According to the Objective and Essential Elements of a State's Nuclear Security Regime (NSS No. 20) and other publications in the IAEA Nuclear Security Series, including Nuclear Security Recommendations on Radioactive Material and Associated Facilities (NSS No. 14) Nuclear Security Recommendations on Physical Protection of Nuclear Material and Nuclear Facilities (INFCIRC/225/Revision 5) (NSS No. 13), States should define nuclear security requirements for nuclear or other radioactive material and associated facilities based on a threat assessment or a Design Basis Threat (DBT).
Design Basis Threat (DBT)
A DBT describes the capabilities of potential insider and external adversaries who might attempt unauthorized removal of nuclear and other radioactive material or sabotage. The operator’s physical protection system is designed and evaluated on the basis of the DBT.
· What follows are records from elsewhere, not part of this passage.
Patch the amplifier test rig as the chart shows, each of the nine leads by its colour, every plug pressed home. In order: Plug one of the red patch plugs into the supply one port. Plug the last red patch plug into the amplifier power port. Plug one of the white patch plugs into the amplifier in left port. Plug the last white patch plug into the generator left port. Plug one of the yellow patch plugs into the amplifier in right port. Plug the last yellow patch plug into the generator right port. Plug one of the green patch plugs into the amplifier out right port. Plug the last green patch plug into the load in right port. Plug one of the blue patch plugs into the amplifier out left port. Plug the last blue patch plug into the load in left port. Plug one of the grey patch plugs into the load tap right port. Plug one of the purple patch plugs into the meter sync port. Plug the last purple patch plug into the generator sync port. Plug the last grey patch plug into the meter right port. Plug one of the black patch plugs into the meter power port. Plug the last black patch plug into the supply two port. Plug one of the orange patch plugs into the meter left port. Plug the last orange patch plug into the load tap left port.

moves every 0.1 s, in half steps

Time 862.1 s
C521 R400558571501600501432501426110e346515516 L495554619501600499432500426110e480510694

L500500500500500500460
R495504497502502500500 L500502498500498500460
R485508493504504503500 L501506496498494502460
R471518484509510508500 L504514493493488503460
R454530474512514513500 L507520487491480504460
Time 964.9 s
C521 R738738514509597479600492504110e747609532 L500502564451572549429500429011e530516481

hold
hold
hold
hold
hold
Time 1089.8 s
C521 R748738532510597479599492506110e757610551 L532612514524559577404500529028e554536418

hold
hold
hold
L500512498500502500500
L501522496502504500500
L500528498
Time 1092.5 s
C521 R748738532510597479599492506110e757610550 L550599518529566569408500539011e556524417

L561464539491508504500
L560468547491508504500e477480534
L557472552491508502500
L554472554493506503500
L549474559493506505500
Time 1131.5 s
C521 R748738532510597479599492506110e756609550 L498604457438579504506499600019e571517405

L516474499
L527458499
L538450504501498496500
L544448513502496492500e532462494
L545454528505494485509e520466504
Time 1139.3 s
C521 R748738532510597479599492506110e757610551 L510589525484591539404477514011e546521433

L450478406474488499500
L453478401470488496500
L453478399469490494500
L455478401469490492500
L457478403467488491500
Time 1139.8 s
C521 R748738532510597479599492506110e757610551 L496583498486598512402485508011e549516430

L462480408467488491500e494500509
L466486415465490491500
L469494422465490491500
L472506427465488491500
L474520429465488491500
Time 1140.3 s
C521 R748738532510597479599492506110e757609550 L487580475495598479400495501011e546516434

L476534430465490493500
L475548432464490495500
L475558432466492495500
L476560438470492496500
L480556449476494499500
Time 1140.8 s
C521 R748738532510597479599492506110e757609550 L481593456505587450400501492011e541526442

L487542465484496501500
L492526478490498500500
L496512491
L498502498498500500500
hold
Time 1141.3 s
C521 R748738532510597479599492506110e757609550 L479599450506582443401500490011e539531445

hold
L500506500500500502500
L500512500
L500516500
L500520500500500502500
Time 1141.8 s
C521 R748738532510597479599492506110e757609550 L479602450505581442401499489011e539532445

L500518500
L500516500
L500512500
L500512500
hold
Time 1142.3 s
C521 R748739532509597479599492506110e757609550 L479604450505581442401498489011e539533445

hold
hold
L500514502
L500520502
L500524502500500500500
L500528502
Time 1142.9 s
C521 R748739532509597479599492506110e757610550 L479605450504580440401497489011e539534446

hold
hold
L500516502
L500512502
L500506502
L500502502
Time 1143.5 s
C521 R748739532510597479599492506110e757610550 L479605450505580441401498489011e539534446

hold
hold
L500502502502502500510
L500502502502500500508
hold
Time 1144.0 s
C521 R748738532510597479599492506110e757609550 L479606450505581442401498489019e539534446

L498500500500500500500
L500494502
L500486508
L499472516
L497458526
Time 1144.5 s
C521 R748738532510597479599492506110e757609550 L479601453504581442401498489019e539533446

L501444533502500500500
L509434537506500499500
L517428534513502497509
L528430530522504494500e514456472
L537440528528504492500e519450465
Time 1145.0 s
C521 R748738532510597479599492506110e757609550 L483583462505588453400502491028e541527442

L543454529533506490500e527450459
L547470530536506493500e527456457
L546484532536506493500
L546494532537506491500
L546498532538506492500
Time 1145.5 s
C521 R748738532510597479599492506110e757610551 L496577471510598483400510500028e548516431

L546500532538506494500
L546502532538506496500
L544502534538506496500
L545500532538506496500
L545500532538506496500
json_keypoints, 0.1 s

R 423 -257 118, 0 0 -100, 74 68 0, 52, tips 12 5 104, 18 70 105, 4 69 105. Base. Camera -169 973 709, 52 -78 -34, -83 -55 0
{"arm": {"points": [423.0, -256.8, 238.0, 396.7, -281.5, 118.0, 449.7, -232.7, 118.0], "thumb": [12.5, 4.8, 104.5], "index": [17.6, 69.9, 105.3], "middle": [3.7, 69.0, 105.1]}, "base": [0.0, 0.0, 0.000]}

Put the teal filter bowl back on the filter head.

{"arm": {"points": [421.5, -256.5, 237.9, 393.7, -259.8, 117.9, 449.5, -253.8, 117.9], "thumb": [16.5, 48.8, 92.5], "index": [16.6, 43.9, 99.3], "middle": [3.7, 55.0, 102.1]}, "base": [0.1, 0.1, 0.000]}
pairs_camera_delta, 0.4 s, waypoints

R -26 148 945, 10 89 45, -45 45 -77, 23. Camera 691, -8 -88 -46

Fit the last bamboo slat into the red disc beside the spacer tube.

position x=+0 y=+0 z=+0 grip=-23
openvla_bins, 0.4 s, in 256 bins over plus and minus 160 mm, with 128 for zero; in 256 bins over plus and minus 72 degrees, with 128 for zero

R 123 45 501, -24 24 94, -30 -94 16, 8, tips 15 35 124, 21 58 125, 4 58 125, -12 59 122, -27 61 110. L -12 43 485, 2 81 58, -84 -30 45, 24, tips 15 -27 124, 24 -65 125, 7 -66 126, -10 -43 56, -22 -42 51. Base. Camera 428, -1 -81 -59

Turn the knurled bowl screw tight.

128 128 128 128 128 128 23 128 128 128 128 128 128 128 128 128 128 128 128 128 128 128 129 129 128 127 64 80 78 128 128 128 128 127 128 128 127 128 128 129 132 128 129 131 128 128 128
Potential external adversaries include terrorists and other criminals who might seek to use nuclear or other radioactive material for malicious purposes, or to sabotage a facility. Insiders are individuals with authorized access to facilities, activities or sensitive information who could commit malicious acts or help external adversaries to do so.
The State defines the roles and responsibilities of the regulatory body, other competent authorities and operators in the development of DBTs.
To conduct a national nuclear security threat assessment, the competent authorities collect and analyse intelligence and other threat information from open sources, past nuclear security events, other security events and other sources. They evaluate the credibility of the threat information, identify potential adversaries and their attributes and characteristics, as well as the likelihood of possible adversary actions. The analysis should consider whether specific adversary capabilities are relevant to potential targets.
The national nuclear security threat assessment result is used to develop material-, facility- or activity-specific DBTs.
Competent authorities can disseminate such DBTs to relevant operators, who then use it to develop facility-specific attack scenarios and to design nuclear security systems to meet the nuclear security objectives established in the State’s legal framework.
In a different approach, competent authorities can develop prescriptive regulatory requirements and ensure that operators implement nuclear security systems and measures in compliance with these and with the nuclear security objectives established in the State’s legal framework.
The competent authorities should regularly review the national threat assessment and the DBTs and revise them as needed. New or emerging threats may require immediate consideration and actions before DBTs can be revised.